然而,传统的酶催化研究方法就像是在黑暗中摸索。一方面,蛋白质工程技术虽有进步,像定向进化(directed evolution)能优化酶的特性,但依靠传统实验方法探索生物转化的各种可能性时,效率极为低下,还过度依赖专家知识。另一方面,现有的生物数据库,如 KEGG、MetaCyc 等,虽然包含了大量信息,却存在冗余、不完整的问题,而且许多数据库聚焦于自然发生的酶促过程,忽视了化学酶促生物转化,这使得研究人员在获取全面、准确的数据时困难重重。
为了打破这些困境,澳门理工大学应用科学学院的研究人员展开了深入研究。他们以数据驱动的方法为核心,从反应、通路和酶三个层面进行探索,相关研究成果发表在《Cell Reports Physical Science》上。
研究人员采用了多种关键技术方法。在数据处理与表示方面,针对酶催化的不同层次,运用了简化分子输入线输入系统(SMILES)、向量表示、模板表示、图表示等多种数据表示方法,将复杂的酶催化信息转化为计算机易于处理的形式。在模型构建上,利用深度学习(DL)技术构建预测模型,涵盖反应层面的正向合成、逆合成预测和反应注释,通路层面的反应整合、从头通路扩展和通路评估,以及酶层面的功能注释、基于突变的优化和从头设计等模型。
在反应层面建模研究中,反应层面建模涵盖正向合成预测、逆合成预测和反应注释等任务。
- 模板法:传统的模板法依赖专家知识手动提取模板,效率低且难以覆盖大规模数据集。如今,自动化模板管理方法不断涌现,比如基于半径的方法、图神经网络(GNN)等,可自动识别反应中心和相关上下文。在模板数字化方面,Bond Electron Matrix(BEM)和 SMILES Arbitrary Target Specification 语言(SMARTS)为捕捉反应模板的关键特征提供了独特框架。在模板选择上,基于分子相似性的方法,如 RDEnzyme 使用 Dice 相似性量化分子相似性,能更高效地选择合适模板。

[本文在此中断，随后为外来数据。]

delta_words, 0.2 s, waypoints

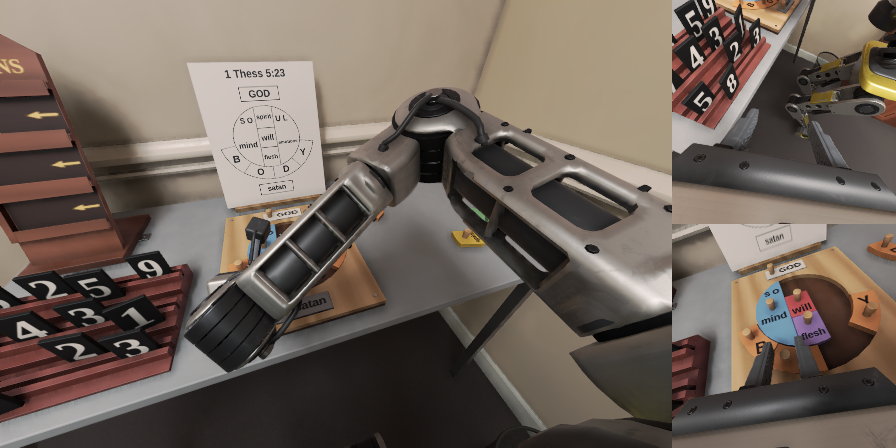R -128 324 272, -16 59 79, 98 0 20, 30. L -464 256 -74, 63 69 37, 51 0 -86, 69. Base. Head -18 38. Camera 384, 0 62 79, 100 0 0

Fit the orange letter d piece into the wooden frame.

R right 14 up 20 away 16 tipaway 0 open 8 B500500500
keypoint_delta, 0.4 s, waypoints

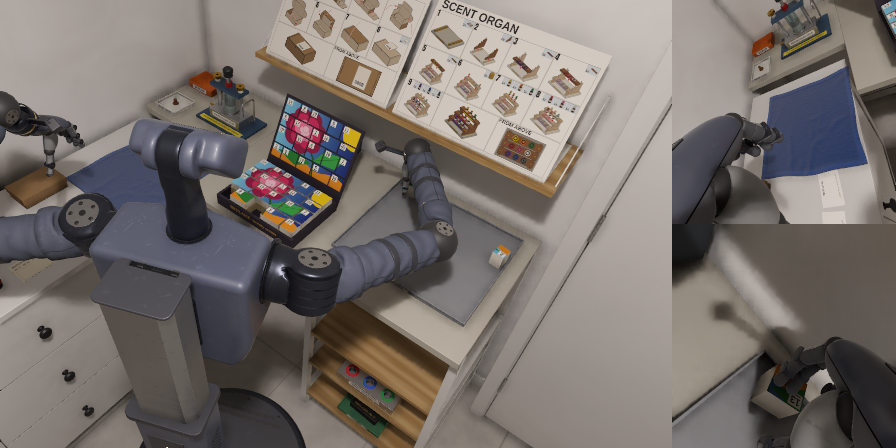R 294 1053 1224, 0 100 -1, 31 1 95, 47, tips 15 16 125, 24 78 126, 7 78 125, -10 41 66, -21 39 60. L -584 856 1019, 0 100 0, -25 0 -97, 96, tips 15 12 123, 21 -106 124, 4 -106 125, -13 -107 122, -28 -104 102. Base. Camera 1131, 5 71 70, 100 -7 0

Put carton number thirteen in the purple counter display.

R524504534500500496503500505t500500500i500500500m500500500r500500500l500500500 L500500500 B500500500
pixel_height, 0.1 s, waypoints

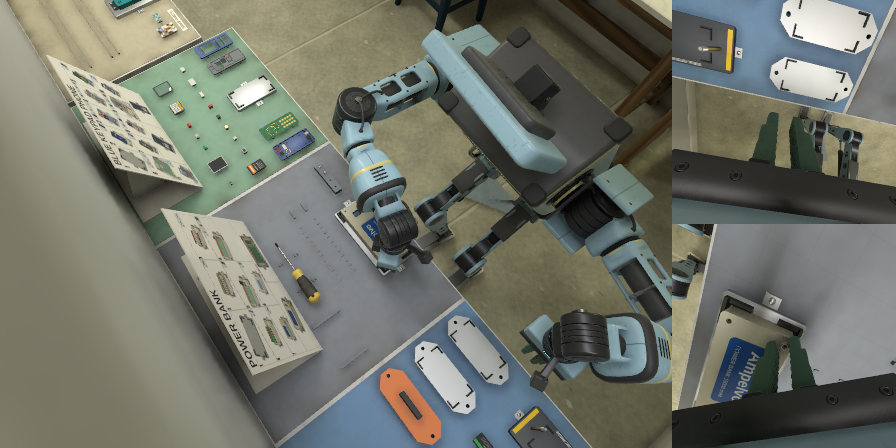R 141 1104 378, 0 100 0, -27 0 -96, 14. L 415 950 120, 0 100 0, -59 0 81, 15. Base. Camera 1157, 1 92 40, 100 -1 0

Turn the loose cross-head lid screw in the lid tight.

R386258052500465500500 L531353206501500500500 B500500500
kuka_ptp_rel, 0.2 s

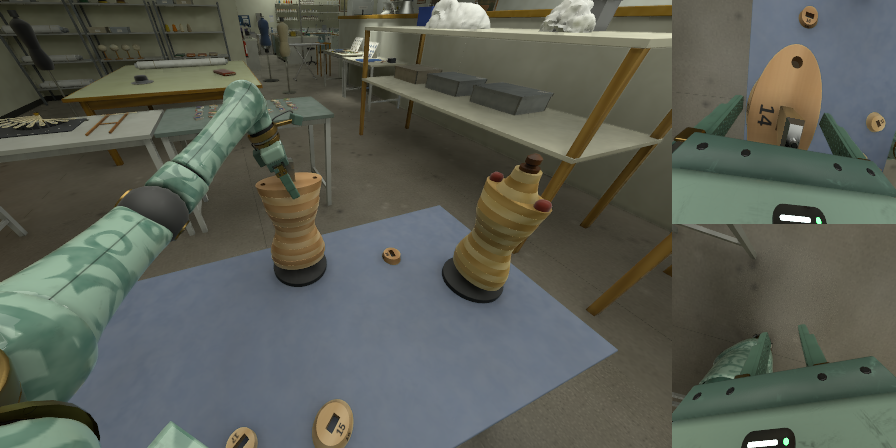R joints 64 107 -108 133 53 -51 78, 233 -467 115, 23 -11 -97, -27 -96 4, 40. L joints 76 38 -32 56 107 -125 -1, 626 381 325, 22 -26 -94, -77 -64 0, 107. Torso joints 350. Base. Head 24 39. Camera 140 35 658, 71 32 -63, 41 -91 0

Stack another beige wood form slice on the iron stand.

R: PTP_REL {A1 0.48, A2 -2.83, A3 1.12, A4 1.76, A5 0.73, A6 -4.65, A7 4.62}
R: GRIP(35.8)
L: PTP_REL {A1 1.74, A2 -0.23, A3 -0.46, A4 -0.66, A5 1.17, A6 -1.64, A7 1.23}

- 无模板法:无模板法借助神经网络进行端到端学习,不受已知反应格式的限制。像 Litsa 等人利用预训练的 Transformer 模型进行化学反应预测;Kreutter 等人将酶文本描述融入 Transformer 模型,提升了对映选择性转化的处理能力;Probst 等人用酶的 EC 编号丰富数据层次信息,都取得了不错的成果。

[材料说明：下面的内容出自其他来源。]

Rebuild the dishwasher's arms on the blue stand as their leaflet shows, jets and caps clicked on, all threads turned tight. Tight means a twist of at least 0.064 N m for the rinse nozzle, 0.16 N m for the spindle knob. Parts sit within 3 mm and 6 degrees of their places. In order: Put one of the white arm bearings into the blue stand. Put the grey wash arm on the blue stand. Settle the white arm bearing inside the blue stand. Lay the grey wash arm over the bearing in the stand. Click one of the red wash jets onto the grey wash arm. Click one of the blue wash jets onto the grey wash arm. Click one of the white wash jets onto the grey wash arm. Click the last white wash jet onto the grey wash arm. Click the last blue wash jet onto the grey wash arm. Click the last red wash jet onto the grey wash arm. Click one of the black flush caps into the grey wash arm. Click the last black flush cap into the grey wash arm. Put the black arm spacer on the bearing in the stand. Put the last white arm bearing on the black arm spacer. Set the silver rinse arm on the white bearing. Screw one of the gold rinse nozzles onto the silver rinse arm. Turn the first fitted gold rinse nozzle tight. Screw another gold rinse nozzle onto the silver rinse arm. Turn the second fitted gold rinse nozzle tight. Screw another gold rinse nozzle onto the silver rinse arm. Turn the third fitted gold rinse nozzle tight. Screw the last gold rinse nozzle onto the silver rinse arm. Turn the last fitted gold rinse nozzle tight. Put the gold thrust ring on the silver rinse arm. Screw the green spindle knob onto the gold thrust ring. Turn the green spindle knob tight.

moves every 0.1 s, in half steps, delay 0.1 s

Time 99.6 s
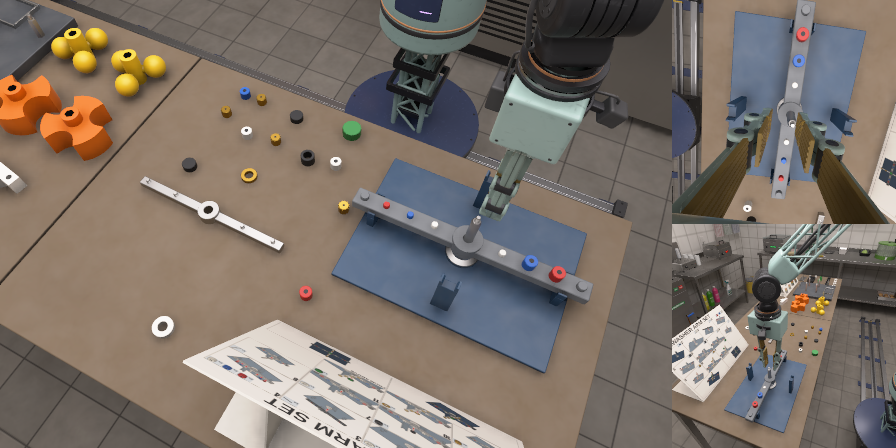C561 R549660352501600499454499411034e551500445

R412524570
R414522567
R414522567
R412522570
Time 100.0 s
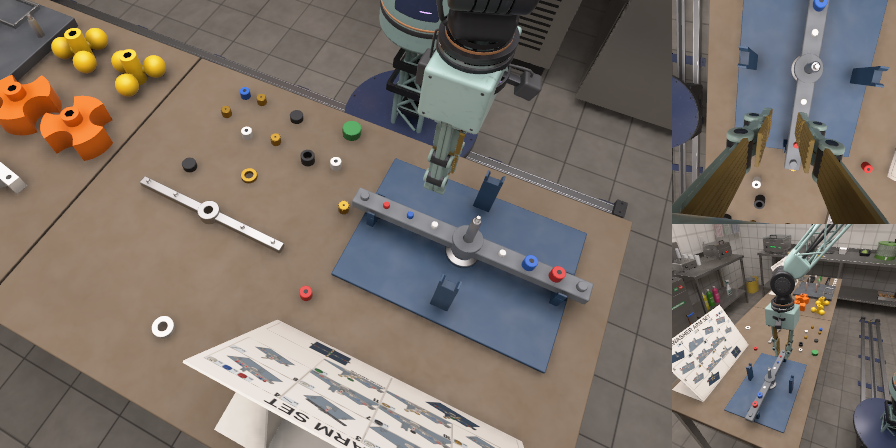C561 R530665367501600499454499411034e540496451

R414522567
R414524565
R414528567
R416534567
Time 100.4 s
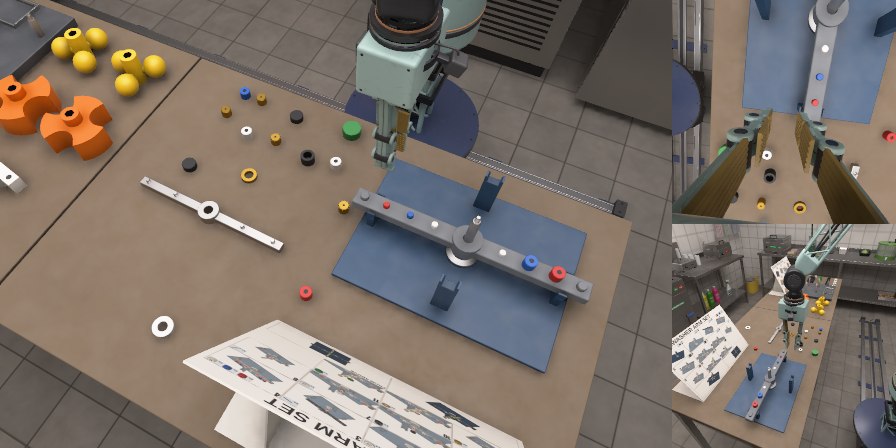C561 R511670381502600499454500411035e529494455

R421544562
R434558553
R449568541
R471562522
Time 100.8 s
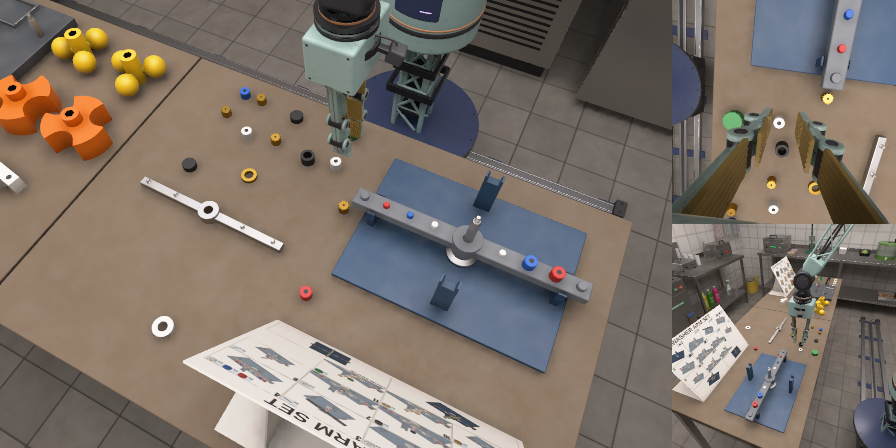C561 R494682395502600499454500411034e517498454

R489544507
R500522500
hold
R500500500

- 反应注释:反应注释旨在预测反应的相关信息,如 EC 编号、动力学参数等。准确预测这些参数对指导进化、分析吸收、分布、代谢、排泄和毒性(ADMET)以及优化代谢途径意义重大。例如,REME 网络工具可预测反应的最佳温度和 pH;Xing 等人利用多头注意力机制直接映射可能的酶,避免了 EC 编号系统带来的复杂查询问题。
通路层面建模旨在确定目标分子的完整合成途径。
- 反应整合:自然通路存在动力学慢、原子经济性低等问题,难以满足生物工程需求。基于图的方法和基于化学计量学的方法是反应整合的主要手段。基于图的方法通过不同的图架构识别相邻反应步骤,但要避免无关连接,如 Motwalli 等人在 Pathcre8 中排除高度连接的代谢物,Huang 等人通过追踪原子基团运动减少无关连接。基于化学计量学的方法,如通量平衡分析,利用线性规划算法探索解决方案空间,计算出理想产物的最佳合成途径。

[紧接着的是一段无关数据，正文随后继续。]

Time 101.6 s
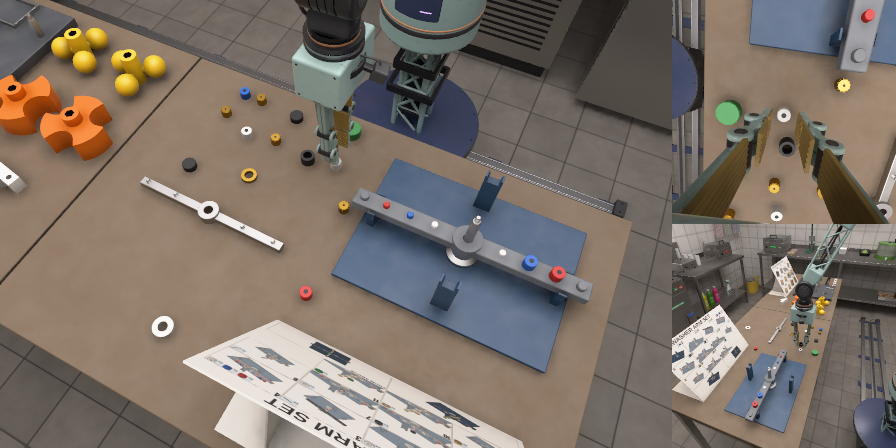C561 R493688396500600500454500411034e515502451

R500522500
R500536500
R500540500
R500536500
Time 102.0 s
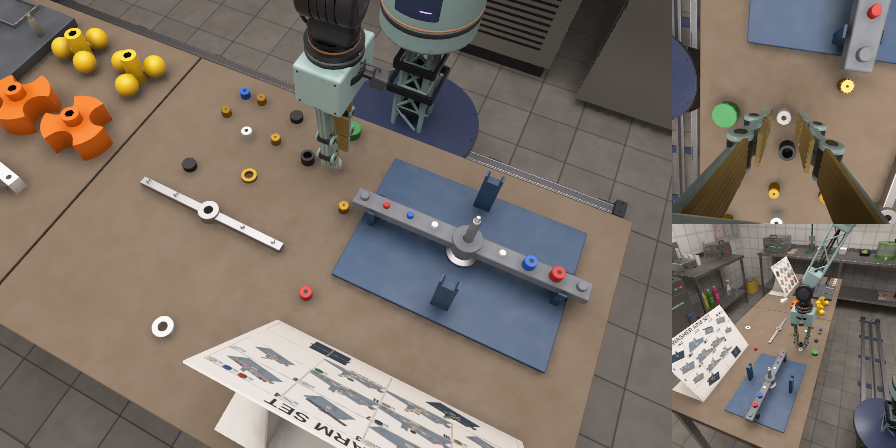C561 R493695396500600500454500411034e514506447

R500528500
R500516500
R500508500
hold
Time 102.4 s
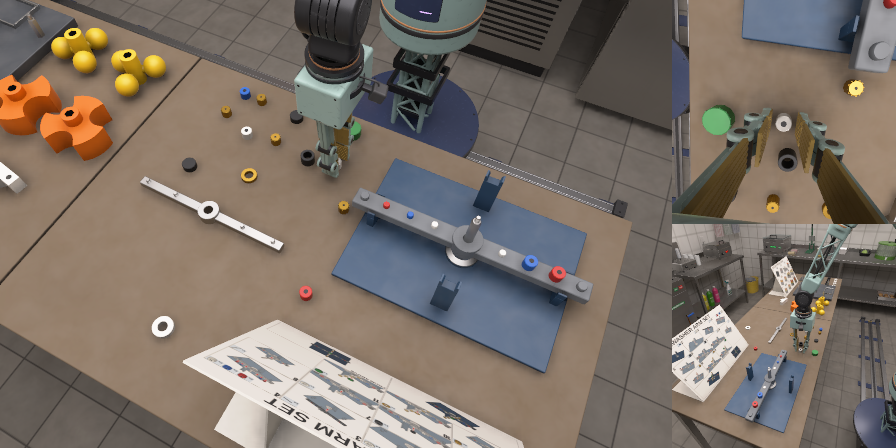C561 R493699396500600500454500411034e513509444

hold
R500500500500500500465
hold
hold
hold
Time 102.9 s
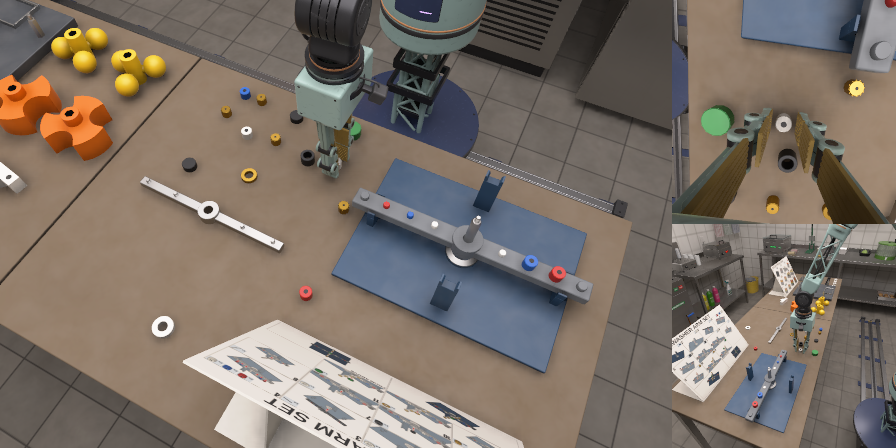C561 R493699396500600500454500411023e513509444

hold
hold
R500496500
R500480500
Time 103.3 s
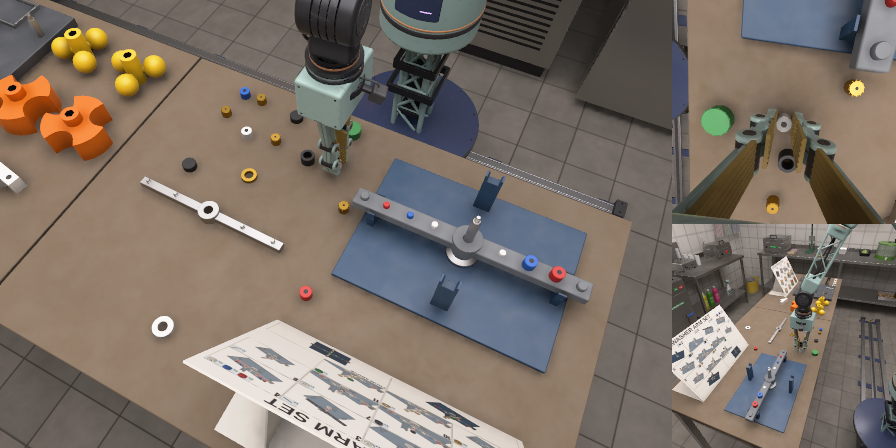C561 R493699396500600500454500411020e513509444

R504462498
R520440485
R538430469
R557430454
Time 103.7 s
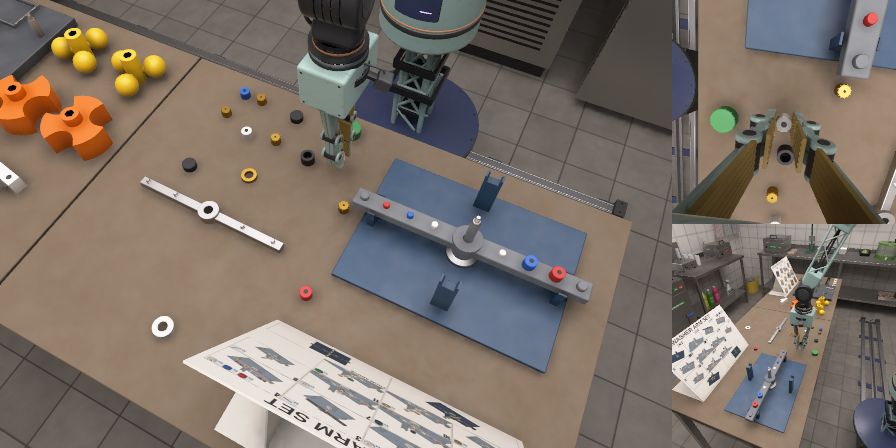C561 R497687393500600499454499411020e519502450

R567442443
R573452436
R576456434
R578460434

- 从头通路扩展:从头通路扩展通过连接单步逆合成模型生成的潜在反应来构建新通路。根据搜索算法不同,可分为无信息搜索和有信息搜索。无信息搜索如深度优先搜索(DFS)、广度优先搜索(BFS)等,虽能系统遍历图,但计算负担大,易陷入局部最优解。有信息搜索如蒙特卡罗树搜索(MCTS)、Retro搜索等,依赖当前节点与目标之间的距离估计,能减少偏差,避免局部最优,其中 MEEA搜索整合了 MCTS 和 Retro * 搜索的优点,效果更佳。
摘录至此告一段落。